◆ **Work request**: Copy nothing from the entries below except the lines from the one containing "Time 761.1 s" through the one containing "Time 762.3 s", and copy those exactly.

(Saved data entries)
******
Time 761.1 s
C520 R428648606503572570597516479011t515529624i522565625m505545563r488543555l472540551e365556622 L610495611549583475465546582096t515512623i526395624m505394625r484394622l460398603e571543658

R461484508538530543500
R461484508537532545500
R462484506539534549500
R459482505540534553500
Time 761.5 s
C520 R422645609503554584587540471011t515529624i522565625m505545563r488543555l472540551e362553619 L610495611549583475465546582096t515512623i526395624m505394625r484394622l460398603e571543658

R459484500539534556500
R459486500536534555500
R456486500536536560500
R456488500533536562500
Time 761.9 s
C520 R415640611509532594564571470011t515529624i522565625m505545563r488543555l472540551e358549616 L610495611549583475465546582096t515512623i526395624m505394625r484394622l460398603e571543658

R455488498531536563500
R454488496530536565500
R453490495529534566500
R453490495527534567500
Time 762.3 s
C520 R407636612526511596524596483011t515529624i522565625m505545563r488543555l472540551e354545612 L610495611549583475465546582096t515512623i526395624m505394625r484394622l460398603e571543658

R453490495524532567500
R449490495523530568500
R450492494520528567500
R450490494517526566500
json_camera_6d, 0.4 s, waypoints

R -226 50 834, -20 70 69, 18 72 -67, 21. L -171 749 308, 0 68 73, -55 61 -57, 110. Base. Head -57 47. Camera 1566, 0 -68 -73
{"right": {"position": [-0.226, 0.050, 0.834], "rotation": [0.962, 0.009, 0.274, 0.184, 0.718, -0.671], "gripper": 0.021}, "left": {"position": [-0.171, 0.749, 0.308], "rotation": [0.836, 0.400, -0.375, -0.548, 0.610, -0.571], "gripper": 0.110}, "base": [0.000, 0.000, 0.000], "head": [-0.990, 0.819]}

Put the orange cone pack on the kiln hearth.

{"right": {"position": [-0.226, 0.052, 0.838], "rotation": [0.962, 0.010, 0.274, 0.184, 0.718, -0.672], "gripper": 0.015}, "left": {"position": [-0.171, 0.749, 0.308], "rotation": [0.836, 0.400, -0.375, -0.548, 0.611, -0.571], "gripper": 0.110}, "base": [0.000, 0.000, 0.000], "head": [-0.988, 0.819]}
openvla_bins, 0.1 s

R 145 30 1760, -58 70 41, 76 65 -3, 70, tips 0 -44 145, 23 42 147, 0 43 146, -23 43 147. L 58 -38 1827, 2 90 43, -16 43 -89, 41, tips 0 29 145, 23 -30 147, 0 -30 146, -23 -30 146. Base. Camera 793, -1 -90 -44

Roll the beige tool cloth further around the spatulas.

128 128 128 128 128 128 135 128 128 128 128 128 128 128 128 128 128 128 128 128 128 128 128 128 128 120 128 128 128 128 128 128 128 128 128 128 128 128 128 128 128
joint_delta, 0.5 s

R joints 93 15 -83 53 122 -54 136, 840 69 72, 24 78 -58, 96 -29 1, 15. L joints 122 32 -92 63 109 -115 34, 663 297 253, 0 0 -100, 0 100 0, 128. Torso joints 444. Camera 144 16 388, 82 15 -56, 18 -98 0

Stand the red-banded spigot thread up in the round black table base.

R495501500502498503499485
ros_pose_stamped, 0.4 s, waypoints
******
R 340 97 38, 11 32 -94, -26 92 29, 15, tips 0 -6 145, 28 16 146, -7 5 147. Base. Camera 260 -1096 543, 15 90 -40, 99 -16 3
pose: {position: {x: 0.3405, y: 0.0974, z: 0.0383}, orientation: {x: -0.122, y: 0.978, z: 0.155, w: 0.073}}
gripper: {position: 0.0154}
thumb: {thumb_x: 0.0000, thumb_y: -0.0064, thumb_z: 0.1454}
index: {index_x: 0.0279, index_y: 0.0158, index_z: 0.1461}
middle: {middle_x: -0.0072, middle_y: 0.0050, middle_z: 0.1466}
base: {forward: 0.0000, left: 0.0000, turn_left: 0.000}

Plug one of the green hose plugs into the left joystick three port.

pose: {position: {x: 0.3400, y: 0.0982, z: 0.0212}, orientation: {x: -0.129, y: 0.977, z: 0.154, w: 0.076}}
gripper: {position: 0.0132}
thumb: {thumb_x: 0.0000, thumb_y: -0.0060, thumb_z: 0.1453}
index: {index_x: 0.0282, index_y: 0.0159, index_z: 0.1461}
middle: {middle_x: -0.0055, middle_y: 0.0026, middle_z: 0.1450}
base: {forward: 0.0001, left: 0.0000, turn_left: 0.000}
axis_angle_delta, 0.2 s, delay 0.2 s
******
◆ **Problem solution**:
Time 761.1 s
C520 R428648606503572570597516479011t515529624i522565625m505545563r488543555l472540551e365556622 L610495611549583475465546582096t515512623i526395624m505394625r484394622l460398603e571543658

R461484508538530543500
R461484508537532545500
R462484506539534549500
R459482505540534553500
Time 761.5 s
C520 R422645609503554584587540471011t515529624i522565625m505545563r488543555l472540551e362553619 L610495611549583475465546582096t515512623i526395624m505394625r484394622l460398603e571543658

R459484500539534556500
R459486500536534555500
R456486500536536560500
R456488500533536562500
Time 761.9 s
C520 R415640611509532594564571470011t515529624i522565625m505545563r488543555l472540551e358549616 L610495611549583475465546582096t515512623i526395624m505394625r484394622l460398603e571543658

R455488498531536563500
R454488496530536565500
R453490495529534566500
R453490495527534567500
Time 762.3 s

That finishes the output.